Unstructured-IO / unstructured

Open source libraries and APIs to build custom preprocessing pipelines for labeling, training, or production machine learning pipelines.
https://www.unstructured.io/
Apache License 2.0
7.76k stars 617 forks source link

bug: TesseractError: Estimating resolution as X #2900

Open qued opened 3 months ago

qued commented 3 months ago

Describe the bug User gets a TesseractError when processing a particular document.

To Reproduce Code was an API call with a certain image-based document.

Expected behavior Document processed successfully.

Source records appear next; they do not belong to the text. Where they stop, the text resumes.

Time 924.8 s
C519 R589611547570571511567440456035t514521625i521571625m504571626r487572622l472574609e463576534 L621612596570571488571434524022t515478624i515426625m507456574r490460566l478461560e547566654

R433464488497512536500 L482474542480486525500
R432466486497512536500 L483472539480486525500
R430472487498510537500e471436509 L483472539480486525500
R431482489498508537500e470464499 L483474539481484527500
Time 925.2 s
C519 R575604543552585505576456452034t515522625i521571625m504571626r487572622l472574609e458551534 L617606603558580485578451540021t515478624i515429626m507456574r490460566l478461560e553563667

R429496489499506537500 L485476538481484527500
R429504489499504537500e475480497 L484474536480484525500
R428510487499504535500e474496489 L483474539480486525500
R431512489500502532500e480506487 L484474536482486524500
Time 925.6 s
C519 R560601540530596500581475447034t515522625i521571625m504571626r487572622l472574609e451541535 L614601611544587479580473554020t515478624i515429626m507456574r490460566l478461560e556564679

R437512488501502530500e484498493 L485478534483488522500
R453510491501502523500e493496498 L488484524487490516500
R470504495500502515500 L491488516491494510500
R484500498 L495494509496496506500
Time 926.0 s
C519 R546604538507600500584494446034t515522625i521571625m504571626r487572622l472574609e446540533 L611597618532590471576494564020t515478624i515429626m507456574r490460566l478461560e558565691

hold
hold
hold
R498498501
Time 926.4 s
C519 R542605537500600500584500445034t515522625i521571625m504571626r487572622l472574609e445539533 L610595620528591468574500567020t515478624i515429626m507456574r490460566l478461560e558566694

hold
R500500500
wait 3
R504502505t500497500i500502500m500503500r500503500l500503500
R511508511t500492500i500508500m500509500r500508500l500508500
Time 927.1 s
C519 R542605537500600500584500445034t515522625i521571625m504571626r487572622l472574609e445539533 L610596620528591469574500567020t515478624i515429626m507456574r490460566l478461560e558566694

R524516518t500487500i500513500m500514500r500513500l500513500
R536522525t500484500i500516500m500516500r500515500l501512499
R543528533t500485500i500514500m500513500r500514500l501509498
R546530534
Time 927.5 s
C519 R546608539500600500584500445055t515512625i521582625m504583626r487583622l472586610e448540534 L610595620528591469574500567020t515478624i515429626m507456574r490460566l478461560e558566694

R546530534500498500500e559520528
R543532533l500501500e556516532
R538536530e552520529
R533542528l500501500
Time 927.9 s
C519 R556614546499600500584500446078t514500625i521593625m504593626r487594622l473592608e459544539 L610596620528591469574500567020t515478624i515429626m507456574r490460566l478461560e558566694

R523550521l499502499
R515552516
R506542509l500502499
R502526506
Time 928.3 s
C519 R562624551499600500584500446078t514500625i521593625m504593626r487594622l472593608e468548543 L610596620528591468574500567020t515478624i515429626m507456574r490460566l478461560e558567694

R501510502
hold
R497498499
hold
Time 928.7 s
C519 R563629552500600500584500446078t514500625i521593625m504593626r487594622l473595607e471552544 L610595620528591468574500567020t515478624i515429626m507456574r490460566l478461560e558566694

Environment Info Running in self-hosted open-source API. Unstructured version 0.12.3. Tesseract version 5.3.3

Additional context User was able to successfully process the document with Tesseract version 4.1.1

Stack trace:

File "/home/notebook-user/unstructured/partition/pdf.py", line 213, in partition_pdf
    return partition_pdf_or_image(
  File "/home/notebook-user/unstructured/partition/pdf.py", line 298, in partition_pdf_or_image
    elements = _partition_pdf_or_image_local(
  File "/home/notebook-user/unstructured/utils.py", line 214, in wrapper
    return func(*args, **kwargs)
  File "/home/notebook-user/unstructured/partition/pdf.py", line 494, in _partition_pdf_or_image_local
    final_document_layout = process_data_with_ocr(
  File "/home/notebook-user/unstructured/partition/pdf_image/ocr.py", line 82, in process_data_with_ocr
    merged_layouts = process_file_with_ocr(
  File "/home/notebook-user/unstructured/utils.py", line 214, in wrapper
    return func(*args, **kwargs)
  File "/home/notebook-user/unstructured/partition/pdf_image/ocr.py", line 178, in process_file_with_ocr
    raise e
  File "/home/notebook-user/unstructured/partition/pdf_image/ocr.py", line 166, in process_file_with_ocr
    merged_page_layout = supplement_page_layout_with_ocr(
  File "/home/notebook-user/unstructured/utils.py", line 214, in wrapper
    return func(*args, **kwargs)
  File "/home/notebook-user/unstructured/partition/pdf_image/ocr.py", line 202, in supplement_page_layout_with_ocr
    ocr_layout = ocr_agent.get_layout_from_image(
  File "/home/notebook-user/unstructured/partition/utils/ocr_models/tesseract_ocr.py", line 48, in get_layout_from_image
    ocr_df: pd.DataFrame = unstructured_pytesseract.image_to_data(
  File "/usr/local/lib/python3.10/site-packages/unstructured_pytesseract/pytesseract.py", line 591, in image_to_data
    return {
  File "/usr/local/lib/python3.10/site-packages/unstructured_pytesseract/pytesseract.py", line 593, in <lambda>
    Output.DATAFRAME: lambda: get_pandas_output(
  File "/usr/local/lib/python3.10/site-packages/unstructured_pytesseract/pytesseract.py", line 568, in get_pandas_output
    return pd.read_csv(BytesIO(run_and_get_output(*args)), **kwargs)
  File "/usr/local/lib/python3.10/site-packages/unstructured_pytesseract/pytesseract.py", line 347, in run_and_get_output
    run_tesseract(**kwargs)
  File "/usr/local/lib/python3.10/site-packages/unstructured_pytesseract/pytesseract.py", line 279, in run_tesseract
    raise TesseractError(proc.returncode, get_errors(error_string))
unstructured_pytesseract.pytesseract.TesseractError: (-8, 'Estimating resolution as 252')
qued commented 3 months ago

Slack conversation: https://unstructuredw-kbe4326.slack.com/archives/C044N0YV08G/p1713364225537139

We've previously encountered this error in #1920 and closed the issue with #1996. The user is running a version of unstructured with the fix merged, so presumably this is the same error showing up for a different reason.

esakes1 commented 1 month ago

@qued, @scanny : Any update on the above issue ?

scanny commented 1 month ago

@esakes1 Can you say more about what you're seeing and when? In particular which specific error message (including estimated resolution).

And can you provide an example document with which we can reproduce?